One of the problems that can arise in English classes taught in an EFL setting is that students—particularly non-English majors—may or may not understand why they need to be enrolled in an English class. Their view of English class may be achievement-based—or perhaps even fulfillment-based—rather than acquisition-based (Nezhad, 2008; Cheng & Dörnyei, 2007, Sampson, 2012). In many parts of Asia, although the use of English is prevalent—being used in signs, products and advertisements—there is often little or no opportunity to use English outside of the classroom. Consequently, English class is viewed as a requisite hindrance, as Chen, Warden and Chang (2005) so aptly point out (p. 610).

...settings where English is a foreign language (EFL) often present little or no opportunity to use English outside of the classroom. Even when the environment’s broadcast and print media use English, people have very little incentive to access such input.

Additionally, students may have learned from their experiences that stimulating language learning classes may be subservient to academic achievement. Indeed, as Cheng and Dörnyei (2007) have pointed out, language teachers from a variety of settings in Taiwan assigned little importance to creating interesting tasks for students. Savignon and Wang (2003) have suggested that the focus on grammar exercises—apparently still common in Taiwan despite students’ desires for more communicative language classes—is at the heart of the problem.
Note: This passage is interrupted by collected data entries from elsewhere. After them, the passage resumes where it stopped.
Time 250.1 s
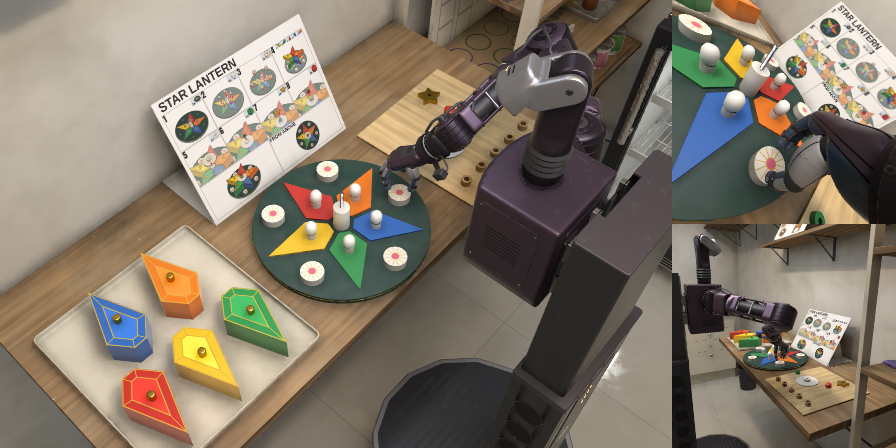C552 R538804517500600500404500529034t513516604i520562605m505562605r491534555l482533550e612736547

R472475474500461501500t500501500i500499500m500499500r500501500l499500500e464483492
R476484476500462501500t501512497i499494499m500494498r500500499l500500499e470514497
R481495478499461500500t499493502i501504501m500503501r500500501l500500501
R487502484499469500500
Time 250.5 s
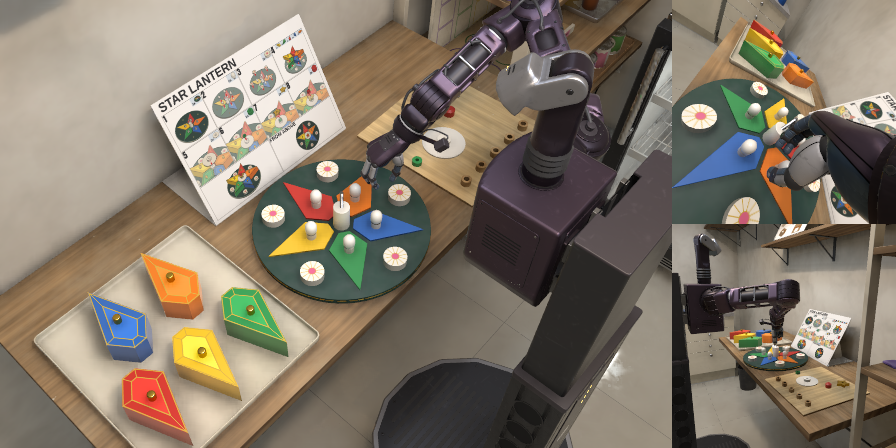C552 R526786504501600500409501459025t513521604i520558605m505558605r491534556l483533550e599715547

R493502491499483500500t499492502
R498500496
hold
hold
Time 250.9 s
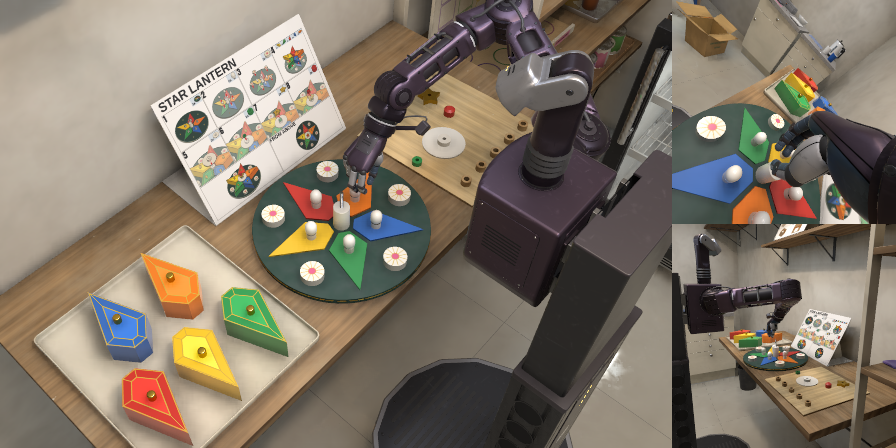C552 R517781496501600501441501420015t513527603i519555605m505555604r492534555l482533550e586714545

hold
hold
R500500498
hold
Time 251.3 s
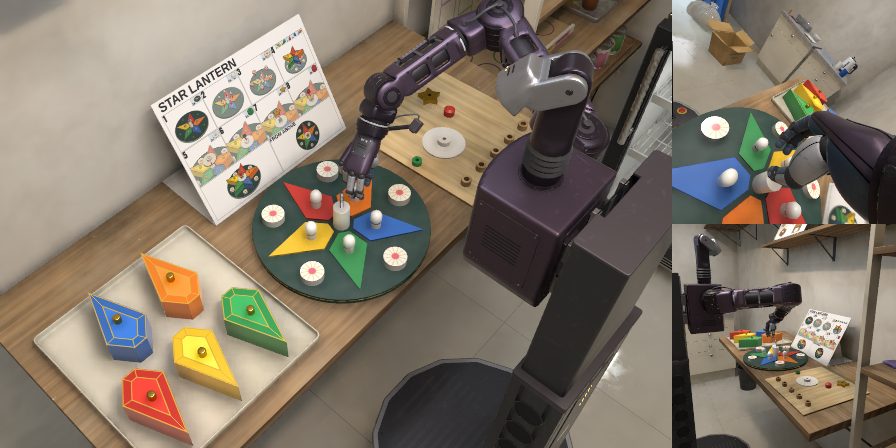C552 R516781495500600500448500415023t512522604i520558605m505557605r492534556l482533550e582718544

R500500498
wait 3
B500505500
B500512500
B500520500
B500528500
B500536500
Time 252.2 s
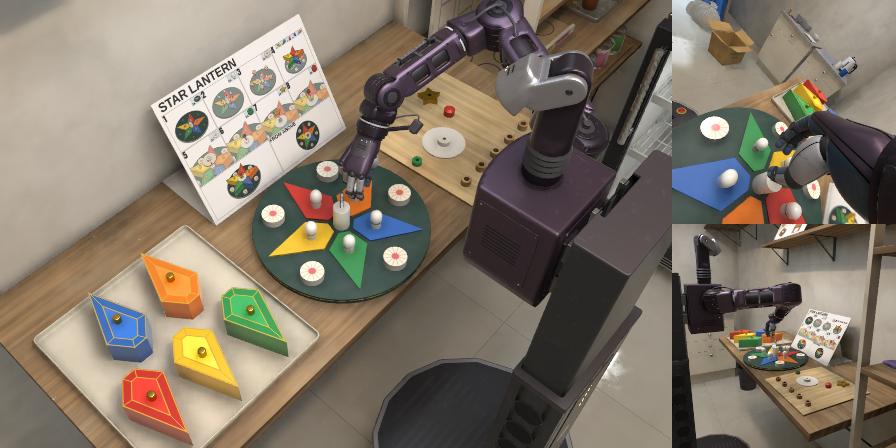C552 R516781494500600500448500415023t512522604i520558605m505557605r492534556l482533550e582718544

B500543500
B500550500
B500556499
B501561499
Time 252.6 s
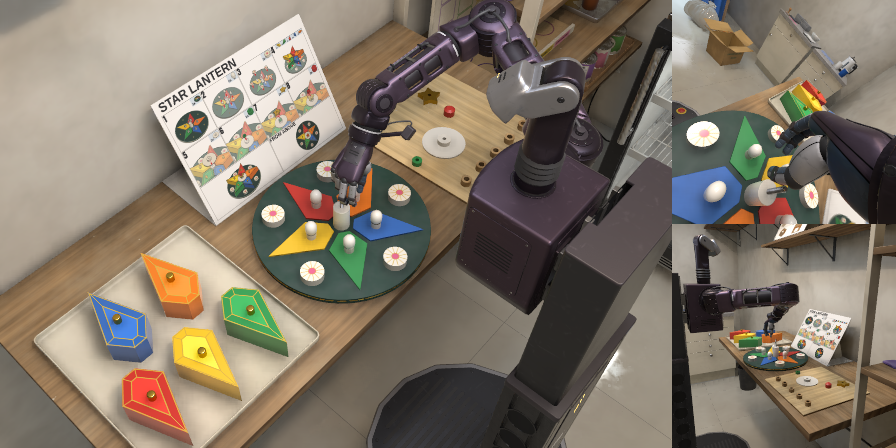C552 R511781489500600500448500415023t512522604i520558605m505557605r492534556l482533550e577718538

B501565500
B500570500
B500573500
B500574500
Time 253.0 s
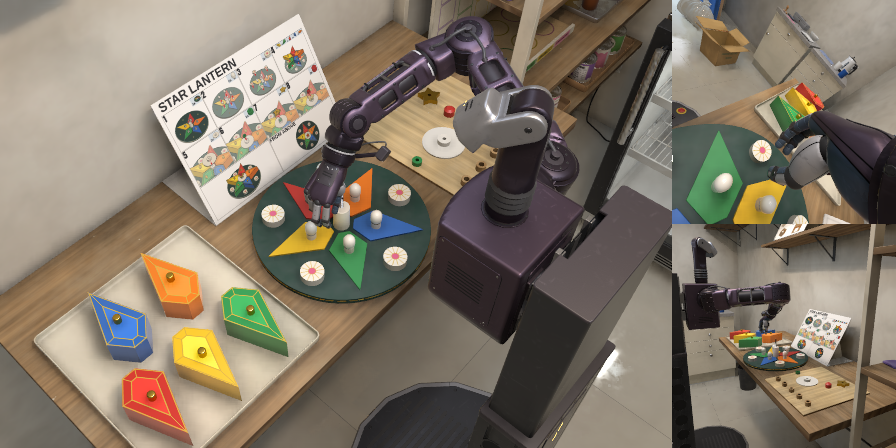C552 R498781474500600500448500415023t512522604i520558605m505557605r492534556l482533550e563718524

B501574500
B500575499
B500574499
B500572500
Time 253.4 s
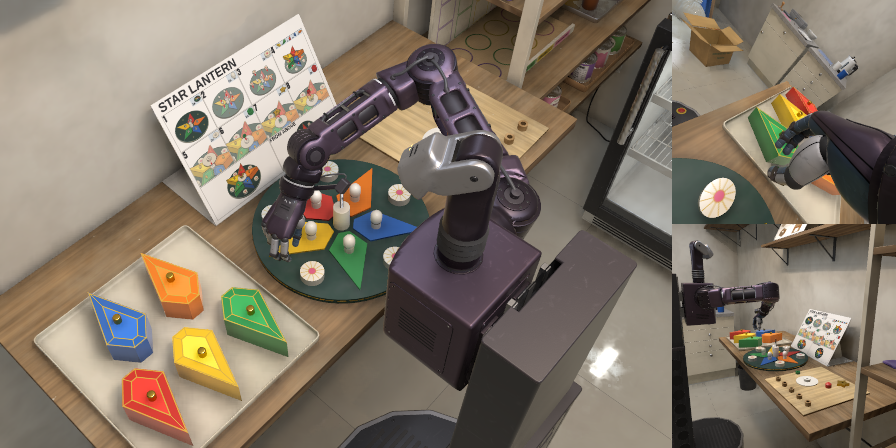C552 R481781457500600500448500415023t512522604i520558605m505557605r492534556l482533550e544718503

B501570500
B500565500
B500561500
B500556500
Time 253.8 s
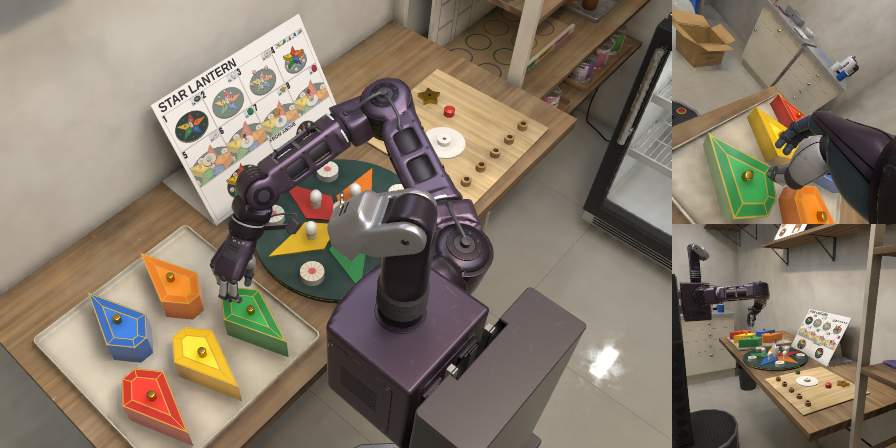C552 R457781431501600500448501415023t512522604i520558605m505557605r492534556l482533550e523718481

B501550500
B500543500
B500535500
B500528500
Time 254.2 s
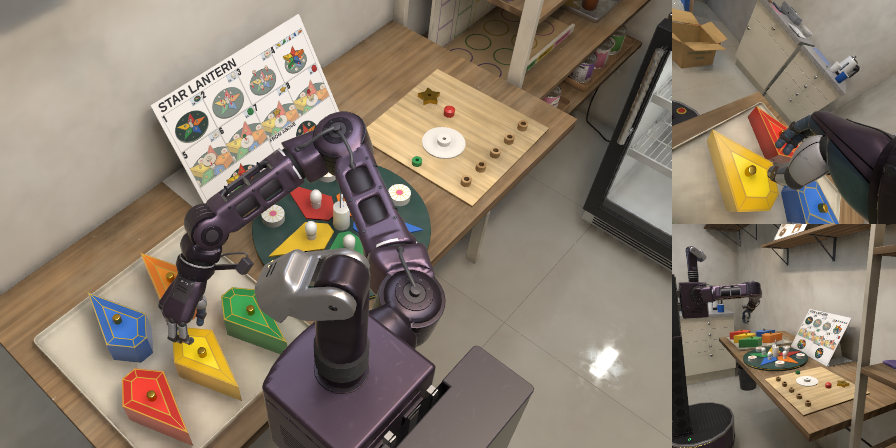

The way in which teachers are perceived by students may also influence students’ perceptions of English language learning. In Confucian-heritage societies such as Japan and Taiwan classroom behavior by students may be influenced by their instilled beliefs: 1) a view that teachers are supreme authorities, 2) information and knowledge should be passed down to them from the teacher, and 3) the classroom is a somber place, so attentive students are to behave quietly and respectfully. Because of the potential for embarrassment caused by making errors in front of peers and teachers, students may be reticent to speak in the TL (Tsui, 1996; Sampson, 2012). Tsui (1996) adds that students with lower English proficiencies are the most apt to refrain from participating in a noticeable manner in an English class for fear of being laughed at.